Jonathan Blake and Nils Gilman’s “Children of a Modest Star.”
“The Planetary,” a volume edited by Gilman, with essays by Gilman, Blake and Bratton among others.
The three books have a common genealogy in the Berggruen Institute, the institution most committed to Planetarity of any I know. What I like most about conceptions of the Planet coming out of Berggruen:
The rejection of a sentimental, environmentalist framing of the condition of Planetarity, in a manner similar to Latour and his approach to Gaia.
The embrace of computation as the code through which we grasp the planet. As I hinted at in my essay on Metabology, computation is important for planetary governance because, unlike the law, it’s executable. A constitution can’t regulate a smokestack directly, but a protocol can.

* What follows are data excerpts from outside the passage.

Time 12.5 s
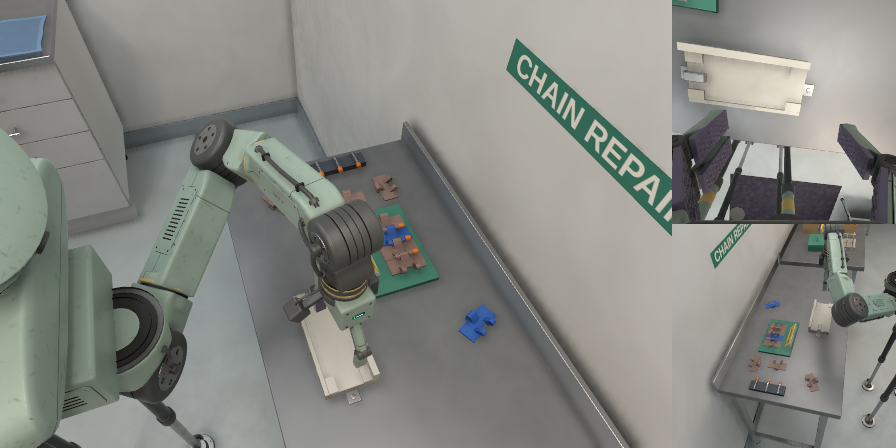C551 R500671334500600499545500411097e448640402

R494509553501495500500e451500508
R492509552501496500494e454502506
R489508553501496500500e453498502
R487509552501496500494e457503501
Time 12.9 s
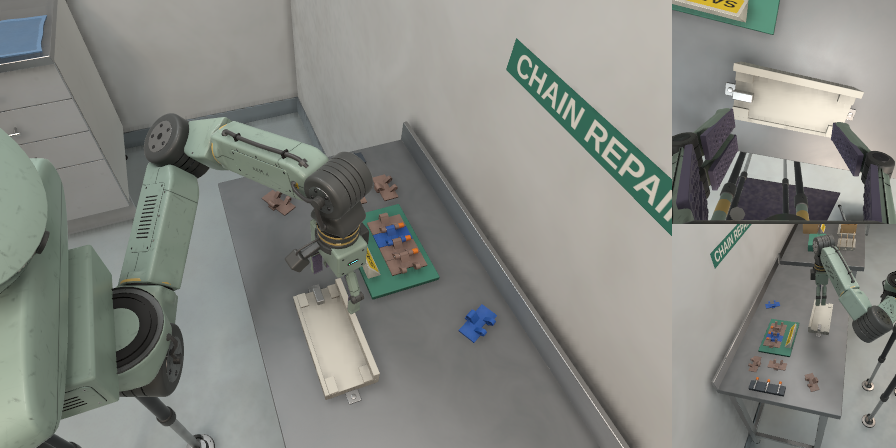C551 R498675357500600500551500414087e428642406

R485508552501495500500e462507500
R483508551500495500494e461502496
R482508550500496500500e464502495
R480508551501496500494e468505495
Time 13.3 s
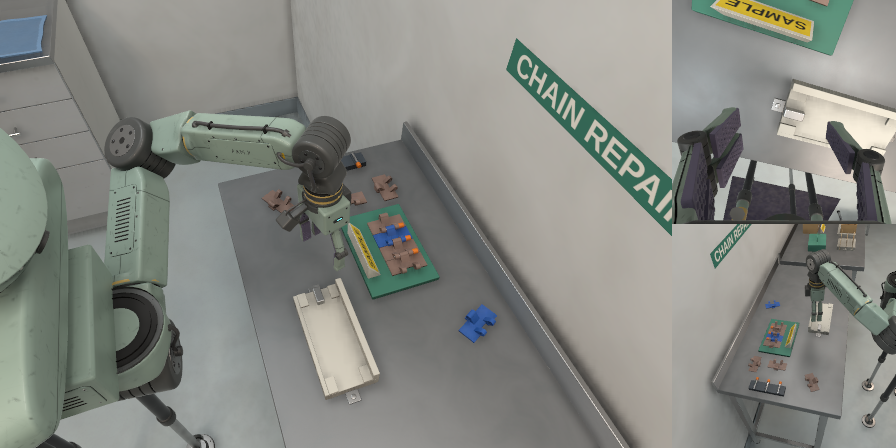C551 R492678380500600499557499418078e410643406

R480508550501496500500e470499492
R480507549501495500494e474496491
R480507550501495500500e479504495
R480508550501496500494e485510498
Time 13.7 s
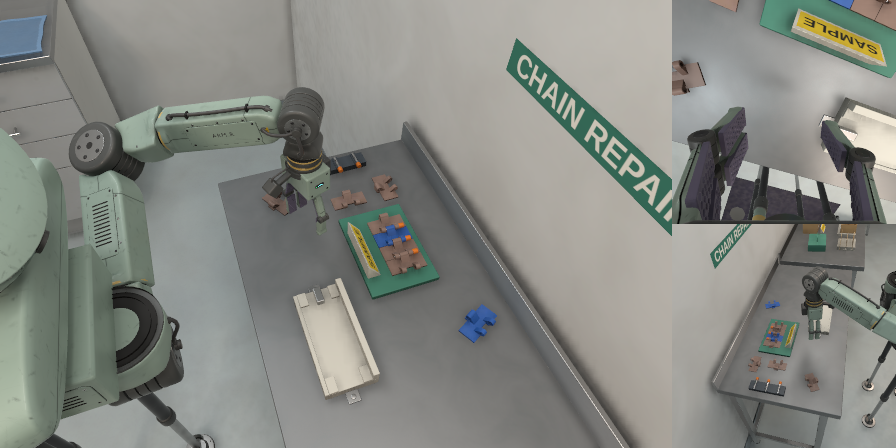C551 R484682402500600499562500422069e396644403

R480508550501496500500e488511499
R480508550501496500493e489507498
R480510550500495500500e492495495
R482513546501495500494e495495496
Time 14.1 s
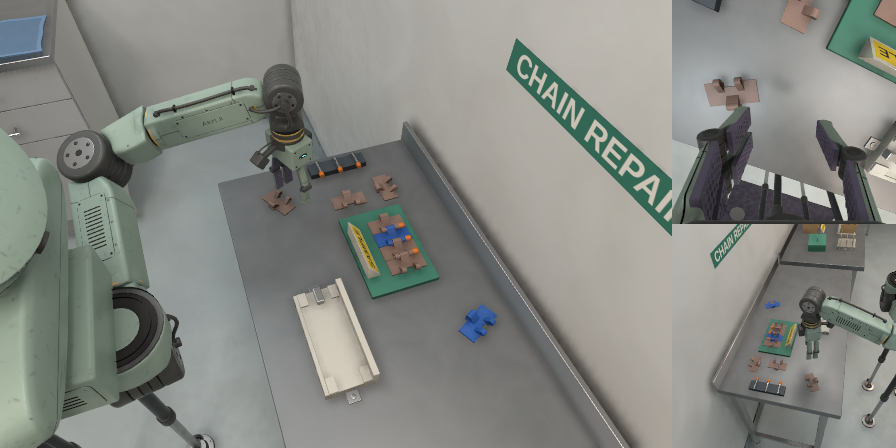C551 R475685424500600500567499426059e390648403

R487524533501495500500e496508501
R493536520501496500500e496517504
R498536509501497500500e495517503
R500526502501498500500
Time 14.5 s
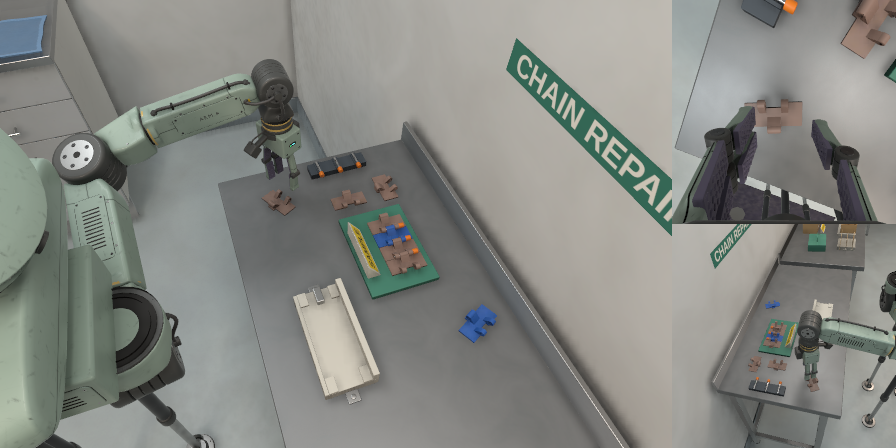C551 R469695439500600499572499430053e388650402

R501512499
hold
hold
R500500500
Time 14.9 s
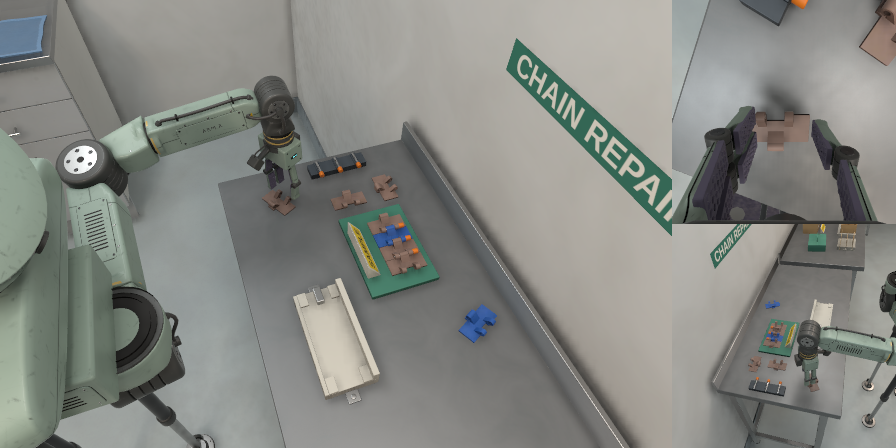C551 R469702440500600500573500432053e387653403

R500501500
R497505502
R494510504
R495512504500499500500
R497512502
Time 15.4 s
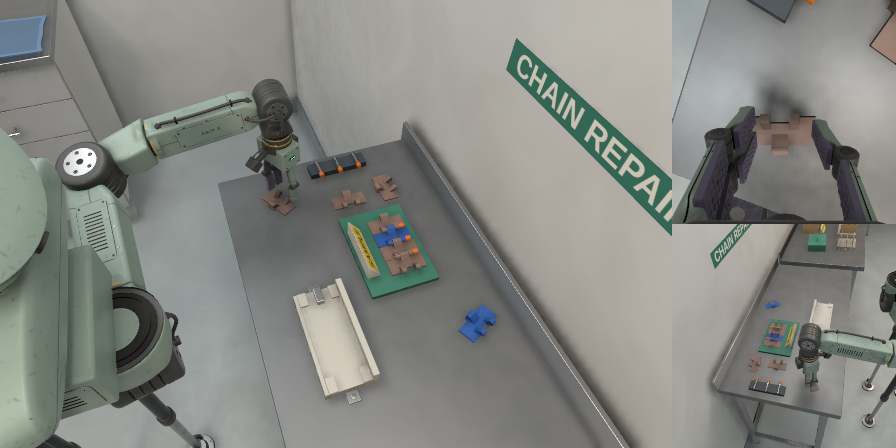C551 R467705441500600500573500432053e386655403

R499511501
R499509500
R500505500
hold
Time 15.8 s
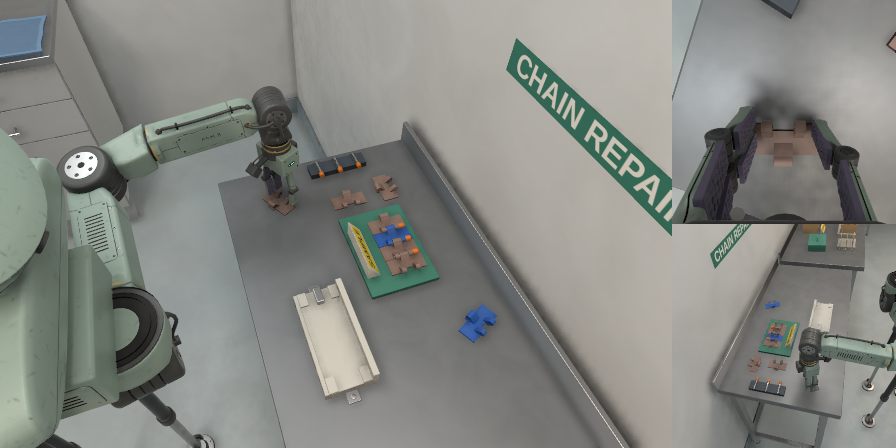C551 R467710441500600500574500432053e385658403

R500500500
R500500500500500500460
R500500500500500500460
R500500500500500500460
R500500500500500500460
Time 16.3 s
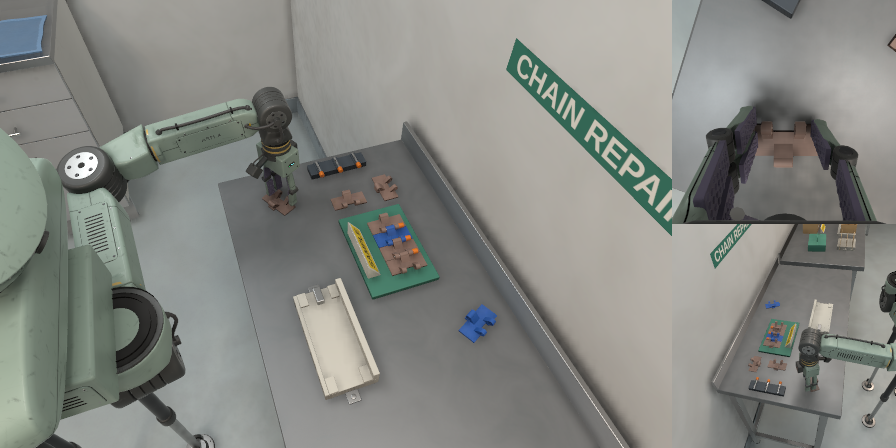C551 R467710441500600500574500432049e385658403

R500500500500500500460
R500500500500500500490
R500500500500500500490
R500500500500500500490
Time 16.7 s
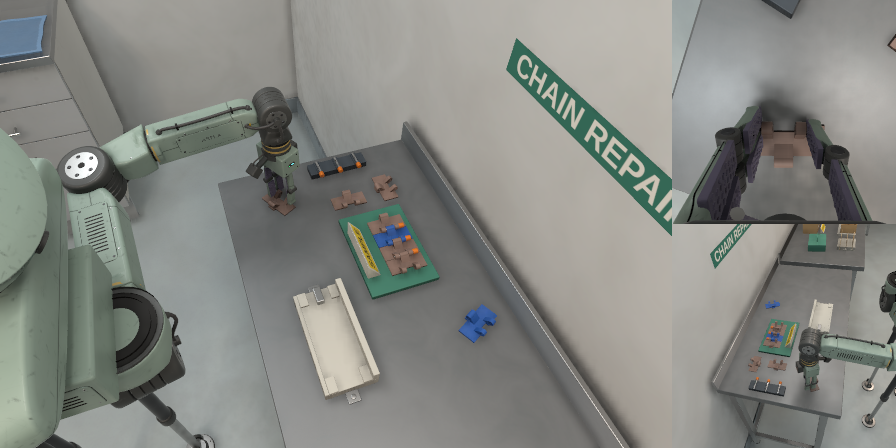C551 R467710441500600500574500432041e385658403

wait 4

When taken together, these two stances help us arrive at surprising conclusions, such as the emergence of AI isn’t a sideshow to the ongoing ecological and climate crises, but an essential component in the condition of Planetarity. At the risk of massive oversimplification, Blake and Gilman offer arguments for new planetary institutions with the power to regulate and enforce carbon emission reductions, and Bratton’s Stack offers us a new computational architecture/grammar for these institutions. The merger of the two points towards Cyborg institutions of the near future.
I will reflect on this merger and more in Essay Four, but I am getting ahead of myself; I want to let the readings speak before I offer my take.